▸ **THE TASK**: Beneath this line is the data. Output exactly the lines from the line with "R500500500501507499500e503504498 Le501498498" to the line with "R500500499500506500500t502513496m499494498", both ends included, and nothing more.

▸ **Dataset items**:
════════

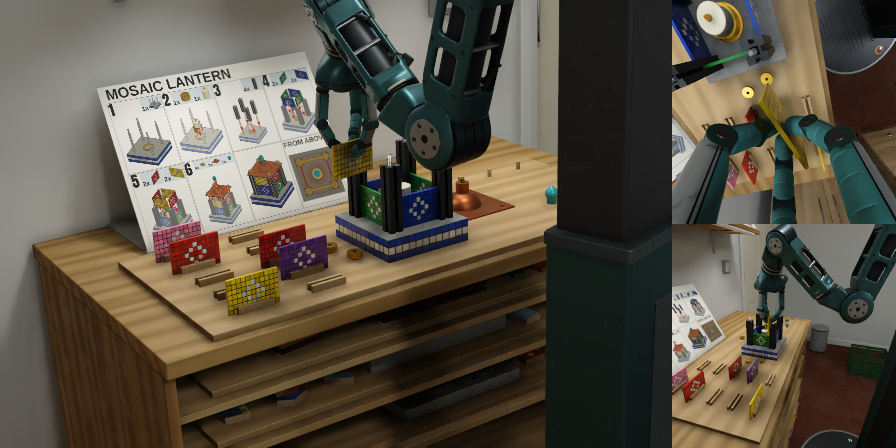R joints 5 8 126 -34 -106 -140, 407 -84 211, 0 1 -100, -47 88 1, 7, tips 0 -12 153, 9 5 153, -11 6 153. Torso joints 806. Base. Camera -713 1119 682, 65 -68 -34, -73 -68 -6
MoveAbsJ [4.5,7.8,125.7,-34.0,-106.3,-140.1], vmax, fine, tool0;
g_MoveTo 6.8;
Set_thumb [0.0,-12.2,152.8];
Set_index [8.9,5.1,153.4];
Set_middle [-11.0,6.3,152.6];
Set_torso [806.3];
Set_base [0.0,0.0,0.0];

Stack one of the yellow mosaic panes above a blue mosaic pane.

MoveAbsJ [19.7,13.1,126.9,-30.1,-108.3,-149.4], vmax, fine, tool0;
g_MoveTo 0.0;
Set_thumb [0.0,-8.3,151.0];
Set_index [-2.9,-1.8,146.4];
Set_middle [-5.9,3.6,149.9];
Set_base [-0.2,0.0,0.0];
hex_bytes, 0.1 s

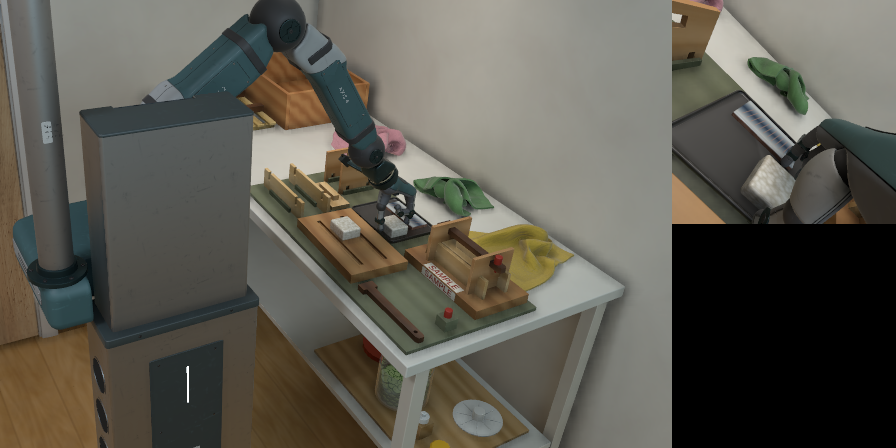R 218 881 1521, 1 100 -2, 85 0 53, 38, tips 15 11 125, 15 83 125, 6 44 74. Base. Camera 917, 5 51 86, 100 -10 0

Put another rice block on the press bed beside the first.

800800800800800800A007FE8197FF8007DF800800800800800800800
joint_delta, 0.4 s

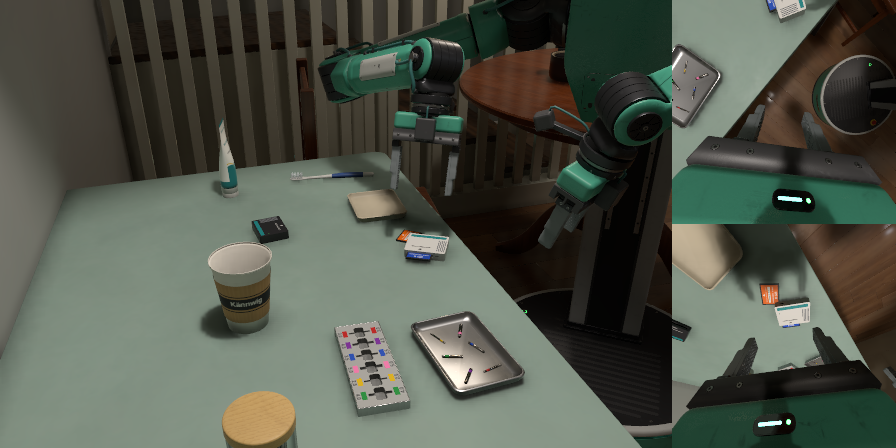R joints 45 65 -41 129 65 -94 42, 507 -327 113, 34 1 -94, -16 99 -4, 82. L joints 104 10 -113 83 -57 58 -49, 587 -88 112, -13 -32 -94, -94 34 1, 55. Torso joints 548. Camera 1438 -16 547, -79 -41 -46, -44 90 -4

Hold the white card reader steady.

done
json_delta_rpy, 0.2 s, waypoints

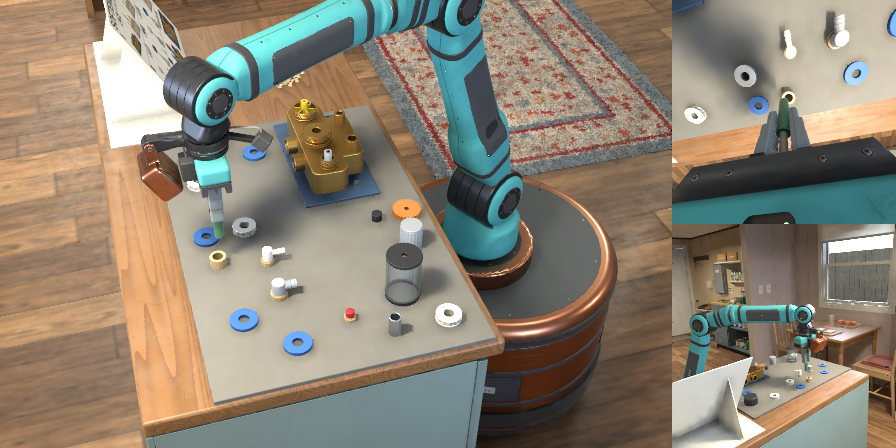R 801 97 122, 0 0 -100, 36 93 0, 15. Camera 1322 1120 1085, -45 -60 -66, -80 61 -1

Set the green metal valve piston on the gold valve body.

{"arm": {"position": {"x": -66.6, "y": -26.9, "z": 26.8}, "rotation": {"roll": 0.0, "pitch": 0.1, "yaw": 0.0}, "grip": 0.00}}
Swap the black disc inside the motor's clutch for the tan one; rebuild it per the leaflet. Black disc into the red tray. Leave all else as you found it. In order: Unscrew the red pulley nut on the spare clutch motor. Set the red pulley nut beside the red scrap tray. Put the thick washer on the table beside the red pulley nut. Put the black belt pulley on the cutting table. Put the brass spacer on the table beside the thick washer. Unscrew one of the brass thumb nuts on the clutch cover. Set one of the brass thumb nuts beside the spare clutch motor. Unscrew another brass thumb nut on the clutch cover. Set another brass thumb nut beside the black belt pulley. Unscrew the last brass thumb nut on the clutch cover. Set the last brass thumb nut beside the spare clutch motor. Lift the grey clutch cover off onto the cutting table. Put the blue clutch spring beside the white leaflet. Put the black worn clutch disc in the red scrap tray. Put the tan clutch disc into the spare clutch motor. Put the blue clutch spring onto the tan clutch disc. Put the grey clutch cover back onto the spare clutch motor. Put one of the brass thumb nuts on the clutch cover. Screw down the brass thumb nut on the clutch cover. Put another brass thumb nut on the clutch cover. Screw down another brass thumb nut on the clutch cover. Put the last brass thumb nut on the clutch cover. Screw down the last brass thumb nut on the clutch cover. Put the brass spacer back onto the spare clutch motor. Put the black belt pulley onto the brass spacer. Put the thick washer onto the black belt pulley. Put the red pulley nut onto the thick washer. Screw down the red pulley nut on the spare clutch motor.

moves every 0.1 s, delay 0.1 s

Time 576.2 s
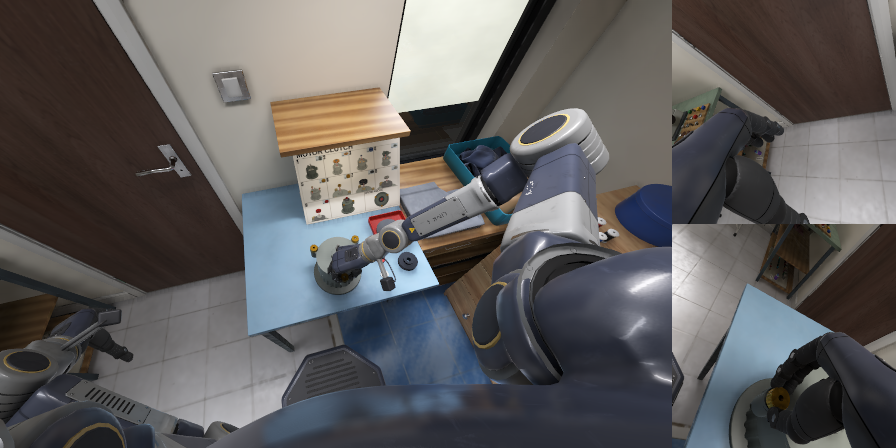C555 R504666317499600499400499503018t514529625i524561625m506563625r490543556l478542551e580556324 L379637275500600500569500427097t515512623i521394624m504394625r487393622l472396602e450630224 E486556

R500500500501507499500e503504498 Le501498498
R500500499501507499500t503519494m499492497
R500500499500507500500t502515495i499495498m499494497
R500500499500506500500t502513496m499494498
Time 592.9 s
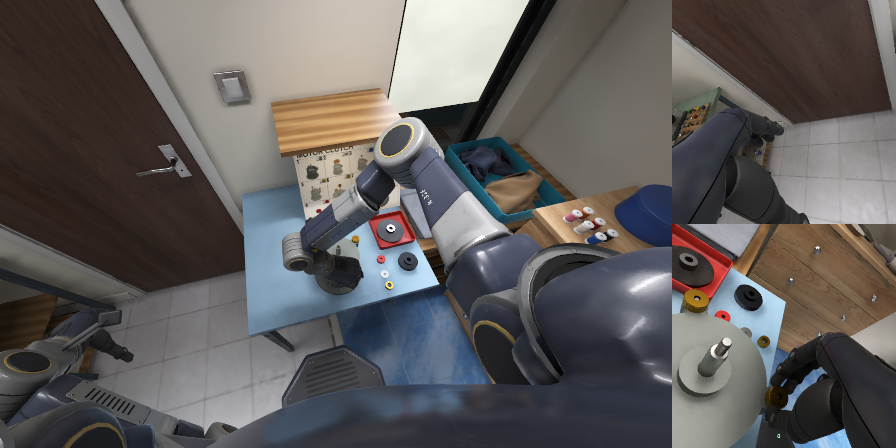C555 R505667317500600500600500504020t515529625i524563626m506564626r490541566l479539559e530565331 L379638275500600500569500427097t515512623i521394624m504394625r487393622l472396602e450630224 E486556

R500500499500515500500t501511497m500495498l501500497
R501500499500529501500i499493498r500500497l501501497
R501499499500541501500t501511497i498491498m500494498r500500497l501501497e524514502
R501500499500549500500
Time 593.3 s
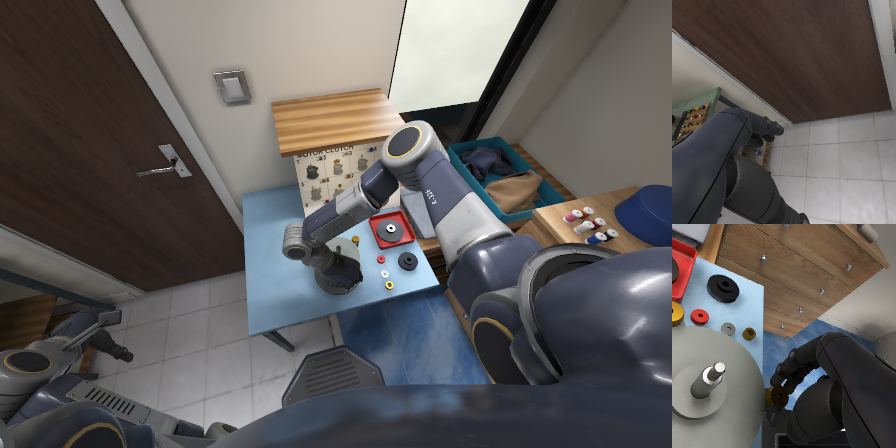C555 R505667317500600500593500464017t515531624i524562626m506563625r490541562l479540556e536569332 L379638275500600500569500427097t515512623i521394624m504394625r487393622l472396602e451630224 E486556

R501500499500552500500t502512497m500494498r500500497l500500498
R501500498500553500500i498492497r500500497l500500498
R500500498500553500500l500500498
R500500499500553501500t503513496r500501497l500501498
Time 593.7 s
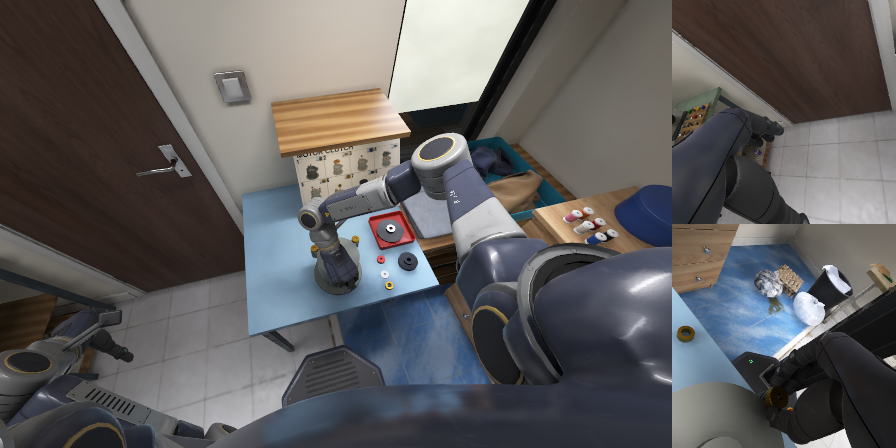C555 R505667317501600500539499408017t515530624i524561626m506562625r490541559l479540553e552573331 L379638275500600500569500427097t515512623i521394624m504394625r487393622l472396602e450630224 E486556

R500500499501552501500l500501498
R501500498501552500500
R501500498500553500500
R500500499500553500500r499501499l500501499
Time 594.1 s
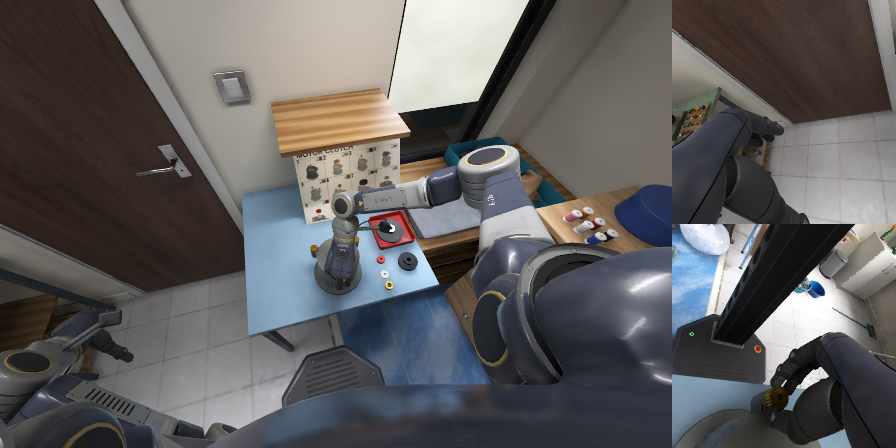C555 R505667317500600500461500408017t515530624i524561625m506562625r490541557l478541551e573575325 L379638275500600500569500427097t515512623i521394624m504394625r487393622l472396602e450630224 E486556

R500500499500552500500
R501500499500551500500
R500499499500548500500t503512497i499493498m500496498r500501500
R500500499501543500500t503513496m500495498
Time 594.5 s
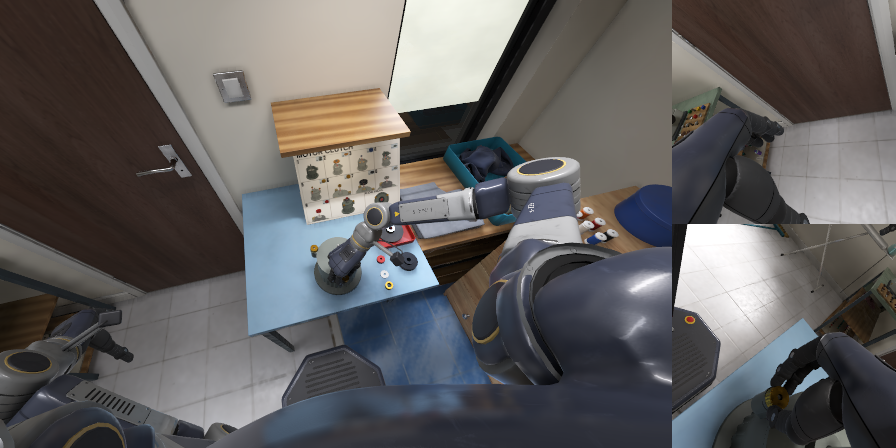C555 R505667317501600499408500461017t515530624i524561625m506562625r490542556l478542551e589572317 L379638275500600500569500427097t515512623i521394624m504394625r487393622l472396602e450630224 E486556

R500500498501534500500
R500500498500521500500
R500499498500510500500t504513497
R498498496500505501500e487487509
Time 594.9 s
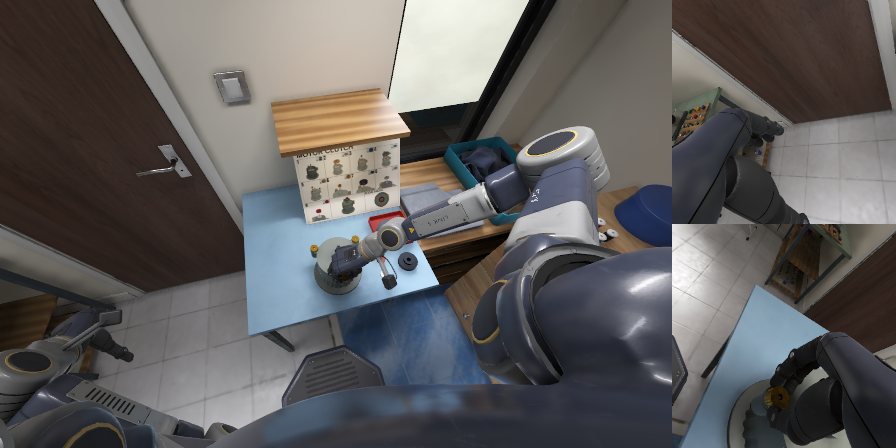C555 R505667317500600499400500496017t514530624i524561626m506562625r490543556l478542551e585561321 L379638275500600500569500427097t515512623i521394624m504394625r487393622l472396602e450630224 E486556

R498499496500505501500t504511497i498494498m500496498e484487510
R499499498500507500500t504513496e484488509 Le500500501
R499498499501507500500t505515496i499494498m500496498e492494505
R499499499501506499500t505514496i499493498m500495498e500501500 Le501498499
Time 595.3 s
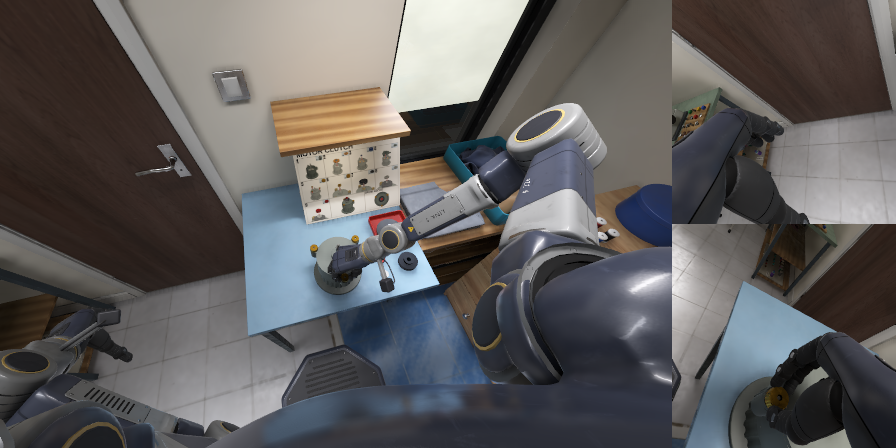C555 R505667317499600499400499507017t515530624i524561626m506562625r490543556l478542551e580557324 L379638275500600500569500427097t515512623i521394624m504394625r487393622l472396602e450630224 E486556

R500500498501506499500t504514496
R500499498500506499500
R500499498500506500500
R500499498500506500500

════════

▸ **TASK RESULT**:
R500500500501507499500e503504498 Le501498498
R500500499501507499500t503519494m499492497
R500500499500507500500t502515495i499495498m499494497
R500500499500506500500t502513496m499494498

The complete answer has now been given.